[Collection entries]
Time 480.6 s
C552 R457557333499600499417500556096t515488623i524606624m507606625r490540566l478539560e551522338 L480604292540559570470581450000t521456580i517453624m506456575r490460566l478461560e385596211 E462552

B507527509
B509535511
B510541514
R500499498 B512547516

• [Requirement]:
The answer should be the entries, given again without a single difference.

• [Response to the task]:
Time 480.6 s
C552 R457557333499600499417500556096t515488623i524606624m507606625r490540566l478539560e551522338 L480604292540559570470581450000t521456580i517453624m506456575r490460566l478461560e385596211 E462552

B507527509
B509535511
B510541514
R500499498 B512547516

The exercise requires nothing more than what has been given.